A very present instance of this same quality, reflected this time in the recuperative power of a mill, is contained in a prediction made by the gentleman who knows most about the Graniteville Mill, that the stock which then, at reorganization, sold for $60 the share will in a year, if all goes well, sell at par.[446]
It has been said that the stock of the Rock Hill Cotton Factory could not be bought, and that the stock of several mills sold for $300 per share. That of the Tucapau Mills, in South Carolina, is not to be had today, or it can be had only at 3 or 5 for one. This is by some regarded as the most successful mill in the State.
It would seem that absolutely no stock of the Salisbury Mills is on the market. Recently an energetic young man anxious to buy stock of the mill for principals, went to the treasurer of the company and to shareholders individually, without success. The treasurer said that by looking long enough, and waiting for his chance, he might induce some stockholder to sell at 200.[447] This comparatively low figure in his prognostication is perhaps accounted for by the conservative character of the company from the start, and the uniformly satisfactory, though not brilliant dividends of the enterprise, together with the fact, maybe most potent of all, that sixty of the one hundred and five shareholders in the Salisbury Mills are ladies, the majority of whom have received their holdings through inheritance.[448]

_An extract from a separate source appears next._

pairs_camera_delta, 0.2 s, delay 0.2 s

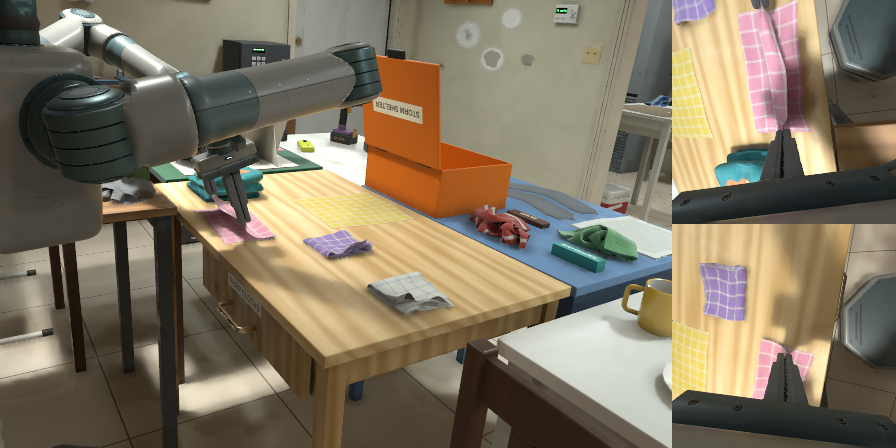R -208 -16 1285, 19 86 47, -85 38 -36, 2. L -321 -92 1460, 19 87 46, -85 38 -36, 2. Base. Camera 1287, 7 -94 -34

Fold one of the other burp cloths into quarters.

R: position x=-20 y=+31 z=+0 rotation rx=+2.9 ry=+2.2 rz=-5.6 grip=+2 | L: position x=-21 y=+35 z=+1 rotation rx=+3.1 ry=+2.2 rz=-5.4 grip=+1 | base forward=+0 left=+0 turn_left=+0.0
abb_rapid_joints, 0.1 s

The Majestic Mill, Gaston County, North Carolina, which in 1916 after nine months' operation declared a dividend of 10 per cent., sold three shares of stock which in some way had not been marketed, at 150 each.[449]

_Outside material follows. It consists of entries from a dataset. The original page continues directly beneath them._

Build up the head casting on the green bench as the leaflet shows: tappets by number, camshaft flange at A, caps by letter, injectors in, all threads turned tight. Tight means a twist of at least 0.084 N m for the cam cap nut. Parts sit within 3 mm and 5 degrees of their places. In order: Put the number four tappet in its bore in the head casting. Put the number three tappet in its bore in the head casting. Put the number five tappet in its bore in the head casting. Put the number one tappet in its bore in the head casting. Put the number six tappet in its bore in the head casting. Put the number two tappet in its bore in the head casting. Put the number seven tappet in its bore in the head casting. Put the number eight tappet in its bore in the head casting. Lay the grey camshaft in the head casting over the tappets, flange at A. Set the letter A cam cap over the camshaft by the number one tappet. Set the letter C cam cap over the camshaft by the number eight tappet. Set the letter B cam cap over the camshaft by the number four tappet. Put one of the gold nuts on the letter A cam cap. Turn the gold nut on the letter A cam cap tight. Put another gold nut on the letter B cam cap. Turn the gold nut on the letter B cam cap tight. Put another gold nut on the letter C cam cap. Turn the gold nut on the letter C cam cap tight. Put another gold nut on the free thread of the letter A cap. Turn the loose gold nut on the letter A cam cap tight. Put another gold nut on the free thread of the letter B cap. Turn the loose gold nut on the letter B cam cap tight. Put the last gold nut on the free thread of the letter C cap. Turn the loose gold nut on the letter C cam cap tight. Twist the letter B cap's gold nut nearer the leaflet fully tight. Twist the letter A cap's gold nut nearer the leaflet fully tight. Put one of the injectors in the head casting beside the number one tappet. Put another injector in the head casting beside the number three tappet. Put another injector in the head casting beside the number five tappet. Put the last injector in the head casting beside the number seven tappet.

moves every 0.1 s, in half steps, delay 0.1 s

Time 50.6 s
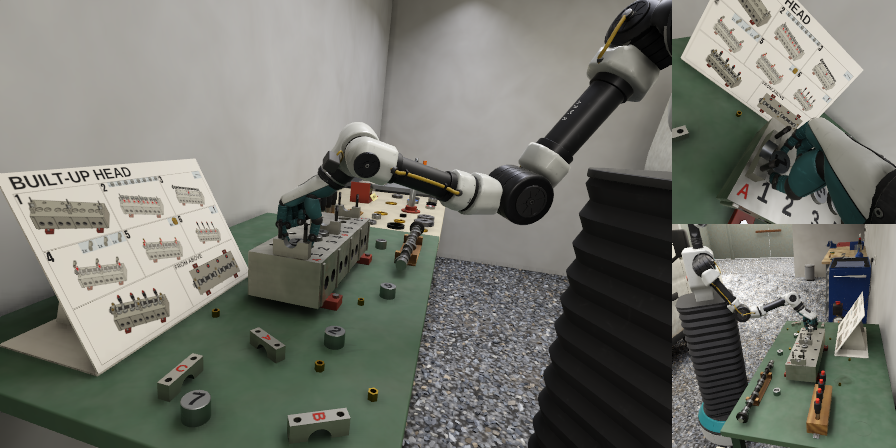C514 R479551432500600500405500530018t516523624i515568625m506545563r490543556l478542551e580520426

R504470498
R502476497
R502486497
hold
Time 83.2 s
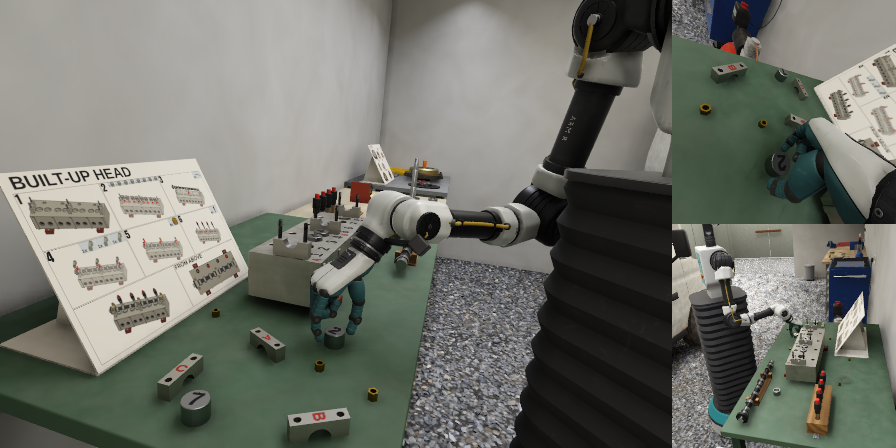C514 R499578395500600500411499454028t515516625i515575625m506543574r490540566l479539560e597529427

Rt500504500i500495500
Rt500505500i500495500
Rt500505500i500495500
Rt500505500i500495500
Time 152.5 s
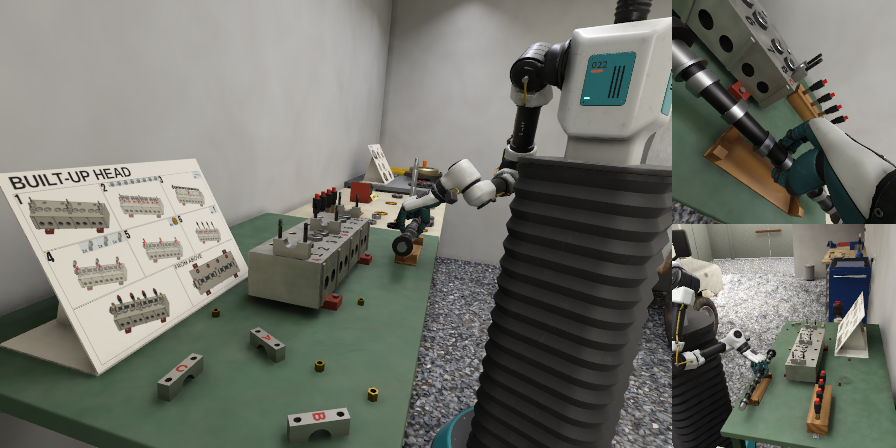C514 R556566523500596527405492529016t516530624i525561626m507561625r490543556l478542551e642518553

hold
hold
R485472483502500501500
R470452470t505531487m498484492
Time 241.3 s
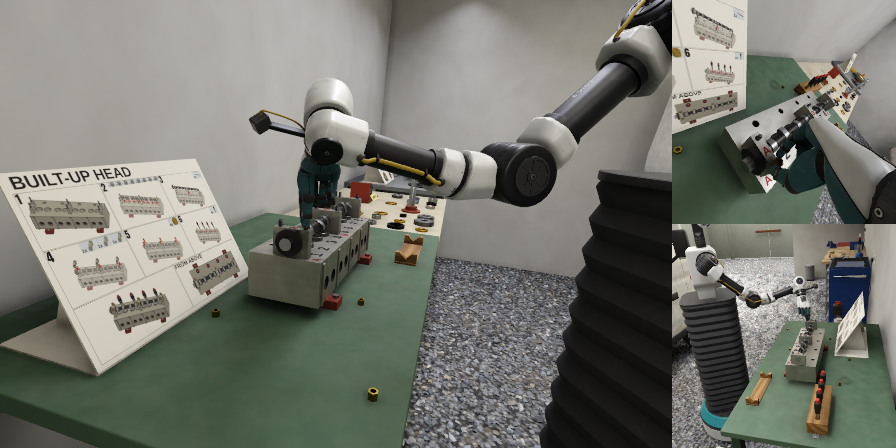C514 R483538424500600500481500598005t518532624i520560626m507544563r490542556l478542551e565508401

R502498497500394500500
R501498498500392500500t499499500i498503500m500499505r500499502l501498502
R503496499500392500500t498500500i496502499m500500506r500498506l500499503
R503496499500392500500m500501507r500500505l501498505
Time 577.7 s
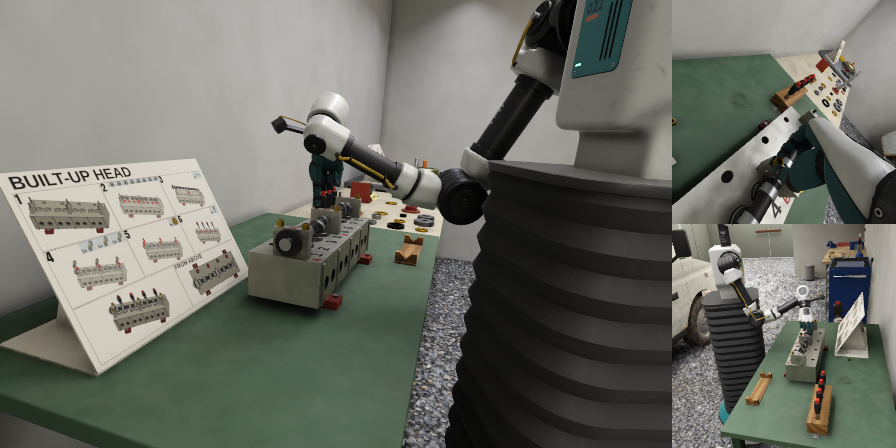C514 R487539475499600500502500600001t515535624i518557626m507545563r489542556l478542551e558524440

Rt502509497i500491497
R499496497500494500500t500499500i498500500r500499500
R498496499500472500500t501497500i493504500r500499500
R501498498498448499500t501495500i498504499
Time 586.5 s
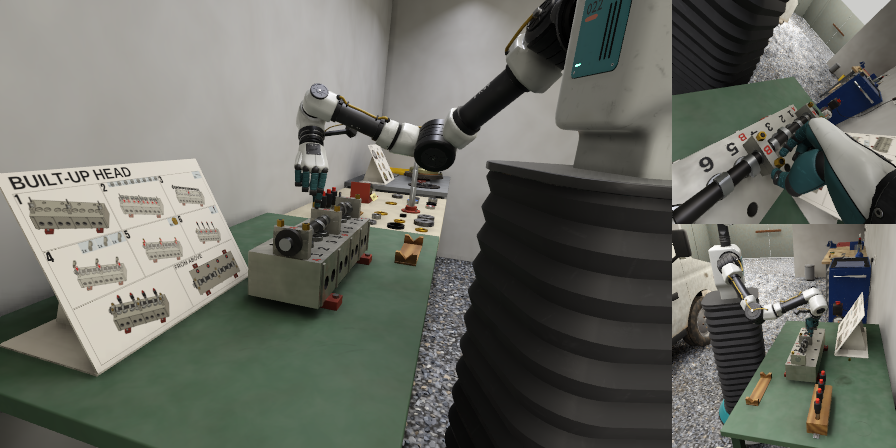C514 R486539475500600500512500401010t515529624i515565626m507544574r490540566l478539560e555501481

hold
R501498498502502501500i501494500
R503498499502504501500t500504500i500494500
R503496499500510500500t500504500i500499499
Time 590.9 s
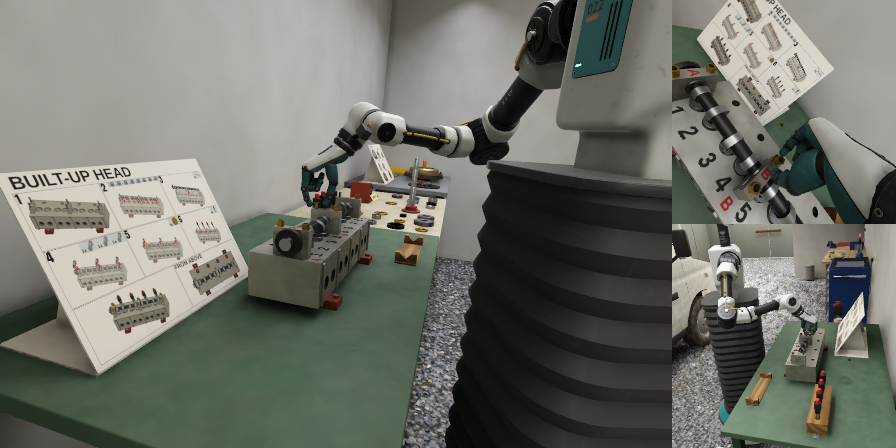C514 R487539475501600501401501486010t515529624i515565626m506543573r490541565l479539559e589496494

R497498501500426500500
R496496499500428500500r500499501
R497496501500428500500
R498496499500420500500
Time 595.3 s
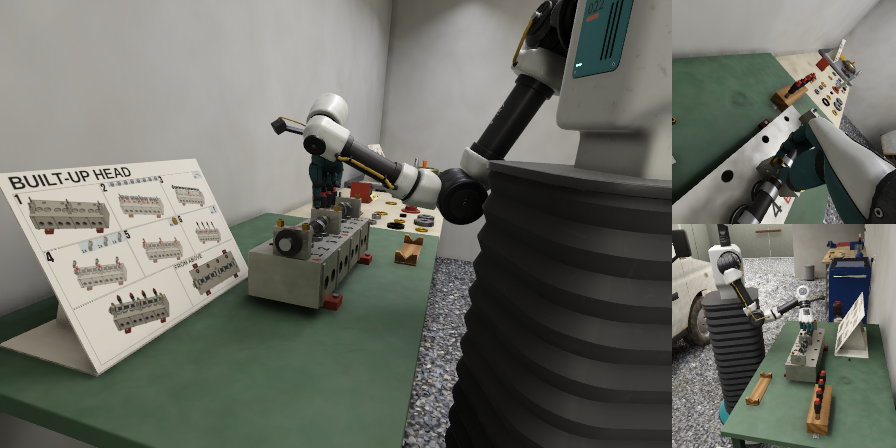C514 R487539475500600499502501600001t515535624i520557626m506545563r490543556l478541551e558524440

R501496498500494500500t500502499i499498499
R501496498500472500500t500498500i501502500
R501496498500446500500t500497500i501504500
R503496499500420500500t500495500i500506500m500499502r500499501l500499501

In mentioning the contrast between the market price at this time of the stock of mills in various localities. Thought was particularly of the facts as to the Augusta mills' securities and those of the plants in and about Gastonia. The latter are as optimistic as the former are the reverse. Mills in Gastonia making in 1916 from 75 to 100 per cent. net profits, are represented by stock selling at figures ranging from $150 to $250 the share.[450]
VITA
Broadus Mitchell was born at Georgetown, Kentucky, December 27, 1892; he attended a primary school in Richmond, Virginia, and then, for four years until 1908, Richmond Academy; for one session, 1908-1909, attended the Hope Street High School, Providence, Rhode Island; in 1909 entered the University of South Carolina; in the summer of 1911 was a member of the reportorial staff of The Daily Record, Columbia, South Carolina; graduated from the University of South Carolina with A.B. degree in 1913; from June, 1913, until October, 1914, was a member of the reportorial staff of the Richmond Evening Journal; entered The Johns Hopkins University in 1914; was a Hopkins Scholar during this and the succeeding session; was Fellow in Political Economy, 1916-1917; in July, 1917, became special staff writer The New Leader, Richmond, Virginia, and was given furlough from this position to return to the University in the fall of 1917; Fellow by Courtesy and instructor in Courses in Business Economics, 1917-1918.